Yes, though annual plans are paid upfront. If you cancel, you can use the service until your subscription period ends. One complaint: monday.com displays a "Your account will be blocked" message to all users daily after cancellation, which users find annoying.
How many automations do I really need?
It varies widely. Small teams with simple workflows might use 50-100 actions monthly. Active teams with complex automations and integrations can easily consume 500+ actions. Monitor your usage during the trial to understand your needs.
Is monday.com HIPAA compliant?
Yes, but only on Enterprise plans with specific configuration. If you handle protected health information, contact sales to ensure proper setup.
Can I import data from other tools?
Yes, monday.com supports imports from Excel, CSV files, Trello, Asana, and other project management tools. The process is straightforward for simple data but may require cleanup for complex boards.
Does monday.com work offline?
Limited offline functionality exists in the mobile app, allowing you to view and update items. However, monday.com is primarily cloud-based and requires internet connectivity for full functionality.
How does monday.com pricing compare to competitors?
Monday.com sits in the mid-to-upper range. It's pricier than ClickUp ($7-12/user) and Trello ($5/user) but comparable to Asana ($10.99-24.99/user). The seat-bucket model makes direct comparison difficult.
What happens if I exceed my automation limit?
Monday.com deducts overages from next month's allocation. If you consistently exceed limits, you must upgrade to a higher tier.

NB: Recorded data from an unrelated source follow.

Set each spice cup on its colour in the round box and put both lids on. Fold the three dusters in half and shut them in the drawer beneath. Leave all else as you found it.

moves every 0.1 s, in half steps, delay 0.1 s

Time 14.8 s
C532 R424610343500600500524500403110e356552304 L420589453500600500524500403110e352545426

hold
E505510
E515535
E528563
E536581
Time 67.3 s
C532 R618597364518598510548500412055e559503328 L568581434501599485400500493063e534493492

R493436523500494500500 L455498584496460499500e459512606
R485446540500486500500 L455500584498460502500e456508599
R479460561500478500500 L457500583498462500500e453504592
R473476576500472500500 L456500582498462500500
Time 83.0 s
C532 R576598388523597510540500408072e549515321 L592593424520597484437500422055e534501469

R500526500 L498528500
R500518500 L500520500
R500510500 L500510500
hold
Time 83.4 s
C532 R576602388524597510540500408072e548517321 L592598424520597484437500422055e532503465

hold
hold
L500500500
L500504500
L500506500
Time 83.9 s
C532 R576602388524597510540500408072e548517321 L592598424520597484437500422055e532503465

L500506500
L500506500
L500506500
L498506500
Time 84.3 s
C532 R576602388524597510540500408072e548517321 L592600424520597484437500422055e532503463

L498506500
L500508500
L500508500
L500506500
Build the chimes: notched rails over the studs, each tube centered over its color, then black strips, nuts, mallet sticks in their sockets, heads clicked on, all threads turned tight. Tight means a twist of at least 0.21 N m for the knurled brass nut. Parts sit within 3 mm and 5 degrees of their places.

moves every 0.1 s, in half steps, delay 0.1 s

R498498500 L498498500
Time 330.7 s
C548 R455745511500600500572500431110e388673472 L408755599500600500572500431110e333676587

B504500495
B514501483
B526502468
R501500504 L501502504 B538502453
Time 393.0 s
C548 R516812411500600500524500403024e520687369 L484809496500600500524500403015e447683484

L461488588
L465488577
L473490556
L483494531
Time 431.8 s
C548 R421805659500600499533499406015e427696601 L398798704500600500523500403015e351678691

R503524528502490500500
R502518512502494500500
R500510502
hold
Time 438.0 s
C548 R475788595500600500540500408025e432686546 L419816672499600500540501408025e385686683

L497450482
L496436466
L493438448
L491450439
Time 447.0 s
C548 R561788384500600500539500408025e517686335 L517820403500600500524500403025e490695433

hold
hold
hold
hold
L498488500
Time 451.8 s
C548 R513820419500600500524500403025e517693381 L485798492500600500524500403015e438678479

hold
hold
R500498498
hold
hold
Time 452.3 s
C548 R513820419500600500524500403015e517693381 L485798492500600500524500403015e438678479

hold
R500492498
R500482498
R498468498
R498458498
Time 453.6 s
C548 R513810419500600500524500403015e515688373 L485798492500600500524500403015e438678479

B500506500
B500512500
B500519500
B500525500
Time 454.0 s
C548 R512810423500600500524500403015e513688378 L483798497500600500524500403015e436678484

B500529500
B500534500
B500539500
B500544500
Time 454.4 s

Can I get a discount on monday.com?
Annual billing saves ~20% versus monthly. Non-profits and educational institutions may qualify for special pricing. Some users report receiving discounts (up to 28%) on multi-year commitments after negotiation.
Final Verdict
Honestly, I wasn't sure what to think after the first week. Linda set the whole thing up for us and said it took her most of an afternoon. I didn't think that was unusual until Chris said that seemed long. I just assumed that was how software worked.
Once it was running, I used it every day for probably six weeks before I stopped second-guessing where things lived. The visual side of it is genuinely nice. I'm not someone who cares about that stuff usually, but I noticed it. Things were where I expected them to be, which I also didn't realize was unusual until I tried something else.
The part that got weird was when Derek told me we'd hit some kind of automation limit. I didn't know there was a limit. I didn't know what an automation was, technically. Apparently we'd been using a lot of them. We had to start doing some things manually again, which felt like going backwards.
We were running about 11 active project boards across two teams when that happened. Maybe that's a lot. Chris seemed to think so.
If you have someone who can set it up and a budget you're not personally watching, it's probably fine. I'd just ask someone upfront what happens when you need more of it.